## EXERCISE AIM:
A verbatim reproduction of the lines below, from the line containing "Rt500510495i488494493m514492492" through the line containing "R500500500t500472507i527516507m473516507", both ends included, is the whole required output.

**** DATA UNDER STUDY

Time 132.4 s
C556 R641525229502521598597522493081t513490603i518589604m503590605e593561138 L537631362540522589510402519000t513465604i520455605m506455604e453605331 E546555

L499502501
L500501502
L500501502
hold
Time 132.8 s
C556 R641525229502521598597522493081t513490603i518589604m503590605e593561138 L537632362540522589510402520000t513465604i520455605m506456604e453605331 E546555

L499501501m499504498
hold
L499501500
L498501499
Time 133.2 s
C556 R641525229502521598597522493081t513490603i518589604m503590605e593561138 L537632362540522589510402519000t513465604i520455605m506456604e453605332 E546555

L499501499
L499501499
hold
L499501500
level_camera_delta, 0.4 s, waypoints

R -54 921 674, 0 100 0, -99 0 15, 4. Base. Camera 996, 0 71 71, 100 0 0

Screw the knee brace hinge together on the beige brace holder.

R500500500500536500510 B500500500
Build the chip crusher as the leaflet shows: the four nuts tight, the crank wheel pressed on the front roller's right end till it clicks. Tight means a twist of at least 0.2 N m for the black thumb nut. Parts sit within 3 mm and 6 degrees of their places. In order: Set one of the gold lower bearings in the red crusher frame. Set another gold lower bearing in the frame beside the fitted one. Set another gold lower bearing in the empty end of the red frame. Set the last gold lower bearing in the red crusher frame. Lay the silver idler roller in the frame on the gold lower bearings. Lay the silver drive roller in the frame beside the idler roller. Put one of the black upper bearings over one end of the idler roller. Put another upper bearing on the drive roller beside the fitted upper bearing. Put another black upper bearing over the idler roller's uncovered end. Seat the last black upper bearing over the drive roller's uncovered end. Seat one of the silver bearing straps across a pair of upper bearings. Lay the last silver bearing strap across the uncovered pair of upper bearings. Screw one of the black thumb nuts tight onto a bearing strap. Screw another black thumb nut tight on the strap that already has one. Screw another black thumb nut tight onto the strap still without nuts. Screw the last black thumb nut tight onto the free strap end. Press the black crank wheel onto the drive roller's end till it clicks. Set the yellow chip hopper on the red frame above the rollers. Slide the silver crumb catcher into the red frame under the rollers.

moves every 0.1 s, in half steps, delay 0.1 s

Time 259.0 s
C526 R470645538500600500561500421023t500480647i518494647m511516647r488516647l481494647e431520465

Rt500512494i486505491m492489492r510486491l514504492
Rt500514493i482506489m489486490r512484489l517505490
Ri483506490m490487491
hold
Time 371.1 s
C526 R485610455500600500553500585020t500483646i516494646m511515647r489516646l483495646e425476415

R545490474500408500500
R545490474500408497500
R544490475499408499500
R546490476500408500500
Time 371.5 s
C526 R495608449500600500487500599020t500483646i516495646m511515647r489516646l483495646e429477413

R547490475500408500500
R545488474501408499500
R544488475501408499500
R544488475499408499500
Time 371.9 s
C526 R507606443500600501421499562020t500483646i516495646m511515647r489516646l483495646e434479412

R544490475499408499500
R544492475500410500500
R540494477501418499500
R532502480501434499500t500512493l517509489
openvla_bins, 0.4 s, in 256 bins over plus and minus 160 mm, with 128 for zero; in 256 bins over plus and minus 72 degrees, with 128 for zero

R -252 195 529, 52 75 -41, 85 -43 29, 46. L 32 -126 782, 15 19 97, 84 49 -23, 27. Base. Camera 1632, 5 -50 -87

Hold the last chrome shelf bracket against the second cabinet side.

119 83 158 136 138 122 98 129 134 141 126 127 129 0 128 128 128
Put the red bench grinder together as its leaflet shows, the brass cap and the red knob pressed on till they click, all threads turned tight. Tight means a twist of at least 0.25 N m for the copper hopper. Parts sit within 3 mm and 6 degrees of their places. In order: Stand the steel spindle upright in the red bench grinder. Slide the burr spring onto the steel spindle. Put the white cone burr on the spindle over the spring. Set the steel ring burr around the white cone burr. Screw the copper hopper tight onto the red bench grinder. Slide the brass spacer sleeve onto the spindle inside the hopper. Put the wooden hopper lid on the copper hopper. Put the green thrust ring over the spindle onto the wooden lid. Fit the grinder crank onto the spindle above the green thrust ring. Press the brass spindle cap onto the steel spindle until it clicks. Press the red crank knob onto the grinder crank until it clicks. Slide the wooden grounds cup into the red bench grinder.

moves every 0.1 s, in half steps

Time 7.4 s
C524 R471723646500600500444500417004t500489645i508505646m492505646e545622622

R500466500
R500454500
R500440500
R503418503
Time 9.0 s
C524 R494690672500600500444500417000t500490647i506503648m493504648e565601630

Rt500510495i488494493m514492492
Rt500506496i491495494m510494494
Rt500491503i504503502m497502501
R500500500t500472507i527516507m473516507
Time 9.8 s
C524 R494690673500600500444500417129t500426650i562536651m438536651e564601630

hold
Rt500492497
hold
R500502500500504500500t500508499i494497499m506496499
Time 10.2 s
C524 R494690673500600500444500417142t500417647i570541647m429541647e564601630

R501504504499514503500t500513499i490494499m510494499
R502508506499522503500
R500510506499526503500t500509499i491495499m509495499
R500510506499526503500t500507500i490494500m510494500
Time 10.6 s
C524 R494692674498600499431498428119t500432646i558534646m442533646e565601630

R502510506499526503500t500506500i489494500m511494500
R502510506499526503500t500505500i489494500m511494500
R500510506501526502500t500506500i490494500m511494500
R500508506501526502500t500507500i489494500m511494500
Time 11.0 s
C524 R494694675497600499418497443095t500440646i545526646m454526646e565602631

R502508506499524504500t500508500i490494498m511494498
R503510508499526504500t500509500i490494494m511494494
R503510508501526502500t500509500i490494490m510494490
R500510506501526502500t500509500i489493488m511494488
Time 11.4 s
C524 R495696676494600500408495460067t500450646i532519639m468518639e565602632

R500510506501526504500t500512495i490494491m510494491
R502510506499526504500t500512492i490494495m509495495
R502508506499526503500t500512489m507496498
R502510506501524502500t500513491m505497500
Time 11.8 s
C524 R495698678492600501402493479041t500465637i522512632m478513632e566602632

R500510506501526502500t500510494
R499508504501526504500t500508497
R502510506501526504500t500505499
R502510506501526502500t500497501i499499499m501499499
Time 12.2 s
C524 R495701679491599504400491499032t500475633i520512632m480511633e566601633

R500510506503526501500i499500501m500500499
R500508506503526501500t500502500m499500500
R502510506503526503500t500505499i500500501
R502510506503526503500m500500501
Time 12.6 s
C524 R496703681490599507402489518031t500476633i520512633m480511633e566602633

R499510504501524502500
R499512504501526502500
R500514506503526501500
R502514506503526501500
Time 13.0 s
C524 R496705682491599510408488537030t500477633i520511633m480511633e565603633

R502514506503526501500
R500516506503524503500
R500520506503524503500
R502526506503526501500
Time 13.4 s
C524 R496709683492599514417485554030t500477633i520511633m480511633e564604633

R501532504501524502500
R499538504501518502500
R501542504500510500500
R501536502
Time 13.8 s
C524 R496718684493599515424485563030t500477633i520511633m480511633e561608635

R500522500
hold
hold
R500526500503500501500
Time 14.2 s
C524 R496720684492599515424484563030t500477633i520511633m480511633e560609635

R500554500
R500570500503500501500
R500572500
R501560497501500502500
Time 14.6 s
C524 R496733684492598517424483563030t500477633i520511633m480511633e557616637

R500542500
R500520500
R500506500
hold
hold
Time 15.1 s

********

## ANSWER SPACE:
Rt500510495i488494493m514492492
Rt500506496i491495494m510494494
Rt500491503i504503502m497502501
R500500500t500472507i527516507m473516507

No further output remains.